- Pitcher / Coach
- Born: March 8, 1986 (age 40) St. Louis, Missouri, U.S.
- Bats: SwitchThrows: Left
- Stats at Baseball Reference

Teams
- As coach New York Mets (2020-2021);

= Ricky Meinhold =

American baseball player (born 1986)

Ricky Meinhold (born March 8, 1986) is an American former professional baseball pitcher who currently serves as the pitching coordinator for the Toronto Blue Jays of Major League Baseball (MLB). He has previously worked in MLB for the St. Louis Cardinals and New York Mets, in the KBO League for the Lotte Giants, in the Southeastern Conference for the Missouri Tigers, and in the Sun Belt Conference for the Appalachian State Mountaineers.

==Early life==
Meinhold was born in St. Louis, Missouri. He attended Westmont High School in Campbell, California, and Georgia College & State University in Milledgeville, Georgia. Meinhold attended West Valley College in Saratoga, California from 2004 to 2006 earning an Associate of Arts in Liberal Arts and Sciences, General Studies and Humanities. From 2006 to 2008, Meinhold attended Drury University in Springfield, Missouri earning a Bachelor of Arts in Kinesiology and Exercise Science. He graduated in 2009.

==Playing career==
While attending Drury University he played for both the Drury Panthers baseball team from 2007 to 2008 and the basketball team for the 2008–09 season.

Not being drafted coming out of college by a major league team, Meinhold was signed by the Gateway Grizzlies of the independent Frontier League on April 29, 2009, however, he would be released on May 17, 2009, having never played for the team. Meinhold began his playing career with the Windy City ThunderBolts after being signed on July 23, 2009. He posted a 4–3 record with a 3.35 ERA and 44 strikeouts in 11 games. His 2010 contract exercise was picked up by the Thunderbolts on December 3, 2009, and was signed to an extension on April 8, 2010. The 2010 season with the Thunderbolts proved poorly for Meinhold as he compiled an 0–2 record and a 5.56 ERA in 16 games. On July 15, 2010, Meinhold was traded to the Grizzlies, and the following day he was signed to a contract extension. His 2010 season with the Grizzlies was a poorer effort as he posted a 1–2 record with an 8.19 ERA. His contract option was picked up by the Grizzlies for the 2011 season but would be released on December 10, 2010, ending his playing career in the United States.

Meinhold moved to Australia and played for the South Australian team for the 2010 Claxton Shield regular season. He was the losing pitcher in the January 9, 2010, game against the Perth Heat losing 3-11.

==Coaching career==
===Coker College===
Following his playing career, Meinhold was hired as the pitching coach, recruiting coordinator, and assistant athletic director of administration at Coker College from July 2011 to December 2013, while he was earning his Master of Science in Sports Administration. He graduated in 2014.

===St. Louis Cardinals===
In 2013, Meinhold was hired as a scout and as a coach for the St. Louis Cardinals minor-league affiliate Palm Beach Cardinals. After the 2014 season he was promoted to being a professional major league scout. From 2017 to 2019, he served as the pitching development analyst.

During his time with the Cardinals, he also served at USA Baseball for pitching development and evaluation. He would later serve as the pitching coach for the 2017 United States national under-18 baseball team.

===New York Mets===
In December 2019, Meinhold was hired by then-GM Brodie Van Wagenen as the minor league pitching coordinator for the New York Mets.

In January 2021, Meinhold was promoted by the Mets as the club's assistant pitching coach serving alongside Jeremy Accardo while retaining the minor league pitching coordinator position.

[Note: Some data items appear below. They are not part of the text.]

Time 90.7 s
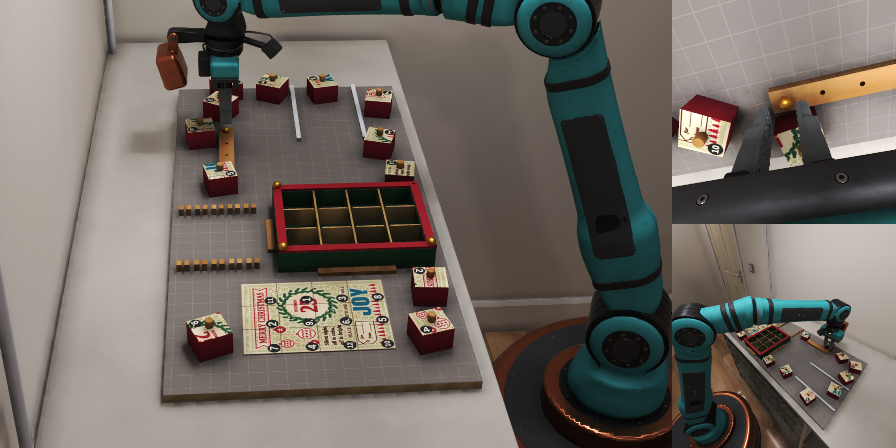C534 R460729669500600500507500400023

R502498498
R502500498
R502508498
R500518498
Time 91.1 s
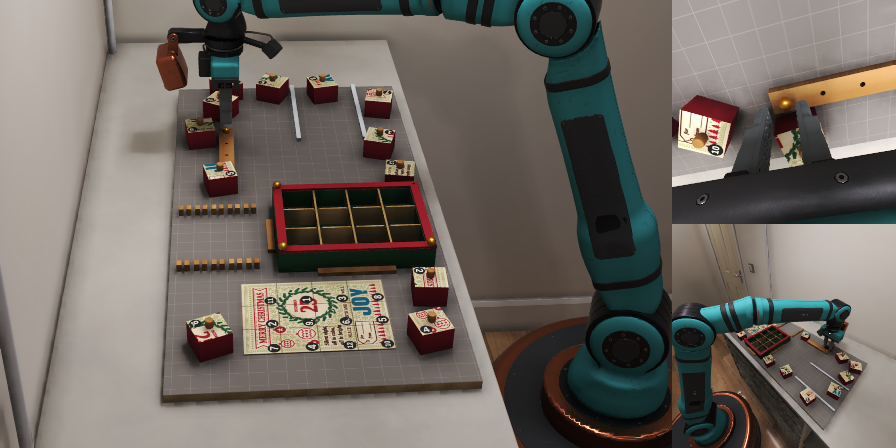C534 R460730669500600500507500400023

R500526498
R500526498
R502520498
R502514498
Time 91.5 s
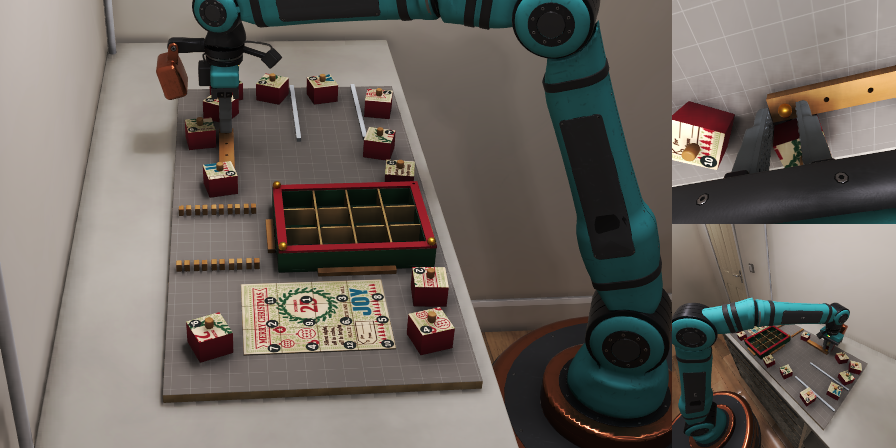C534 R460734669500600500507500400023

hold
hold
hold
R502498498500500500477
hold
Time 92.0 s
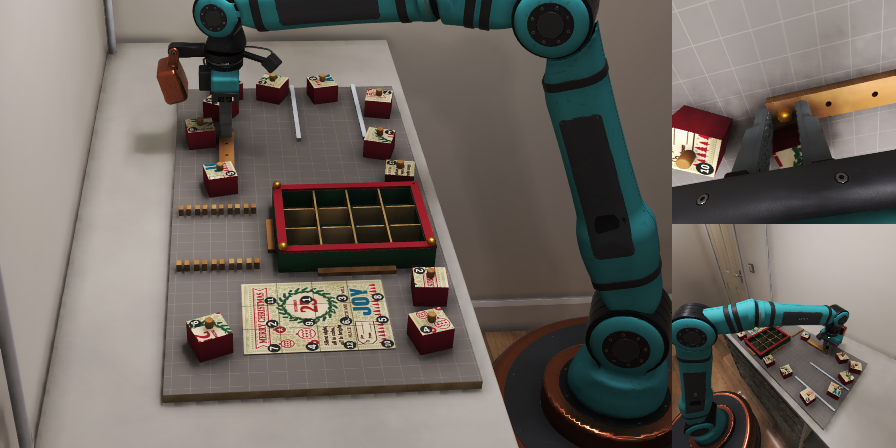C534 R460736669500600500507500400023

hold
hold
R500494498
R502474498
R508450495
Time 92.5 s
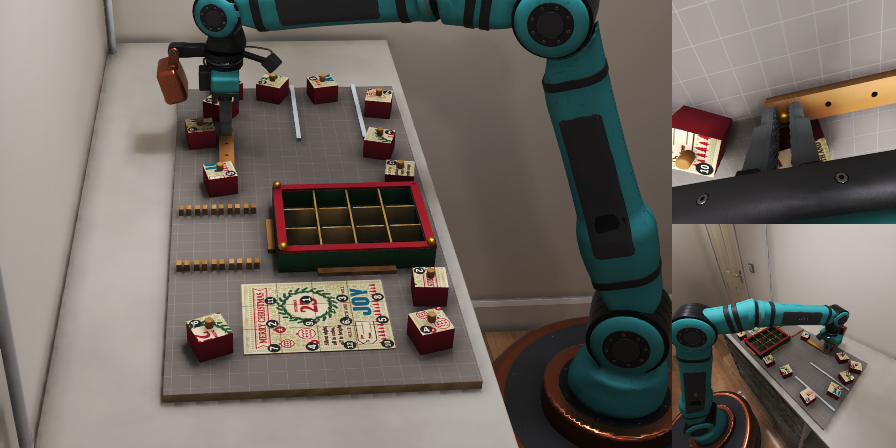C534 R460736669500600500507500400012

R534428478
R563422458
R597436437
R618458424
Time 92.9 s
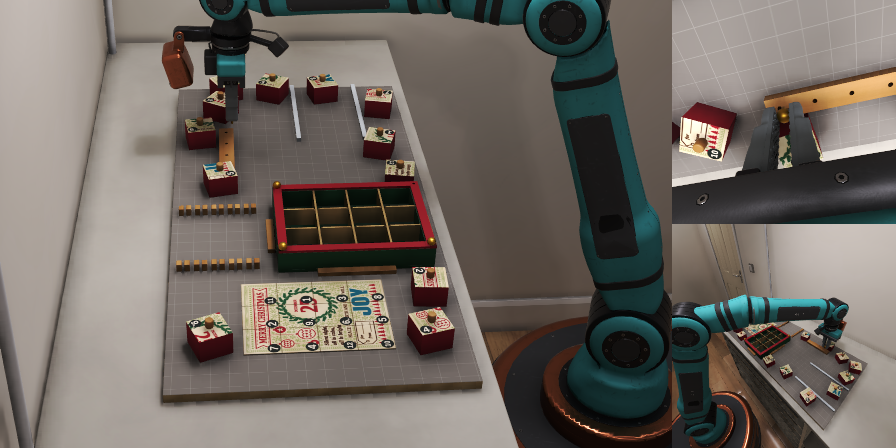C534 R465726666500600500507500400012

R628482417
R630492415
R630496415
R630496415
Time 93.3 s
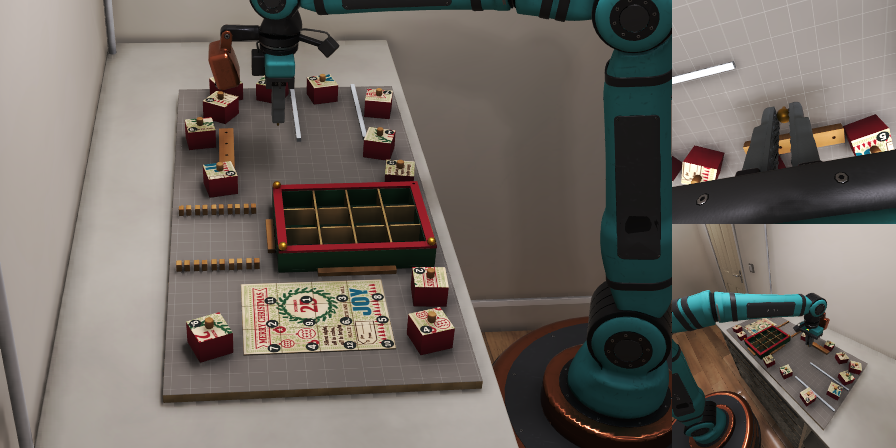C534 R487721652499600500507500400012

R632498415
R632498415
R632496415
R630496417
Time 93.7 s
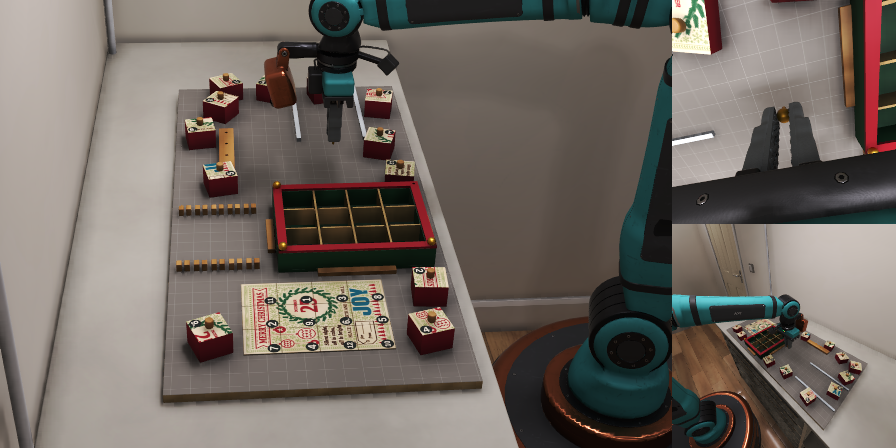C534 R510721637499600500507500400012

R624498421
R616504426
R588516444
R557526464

On September 23, 2021, Meinhold left his position as the assistant pitching coach and minor league pitching coordinator.

===Lotte Giants===
On November 6, 2021, Meinhold was hired as the director of pitching for the Lotte Giants of the KBO League.

===University of Missouri===
In the late summer of 2022, Missouri Tigers hired Meinhold as their pitching coach taking over after the passing of former Seattle Mariners bullpen coach/Director of Pitching, Brian DeLunas. Meinhold, as Assistant Major League Pitching Coach and Pitching Coordinator, hired DeLunas as Special Projects Coordinator with the New York Mets working together during the 2020–2021 season.

===Appalachian State University===
Due to the dismissal of Steve Bieser from the Missouri Tigers coming off a 30-win season and an appearance in the Southeastern Conference Baseball Tournament for the first time in three years, Meinhold was hired in the summer of 2023 as the Appalachian State Mountaineers baseball pitching coach. He replaced Justin Aspegren.

===Toronto Blue Jays===
On January 5, 2024, Meinhold left Appalachian State University to work in pitching development for the Toronto Blue Jays.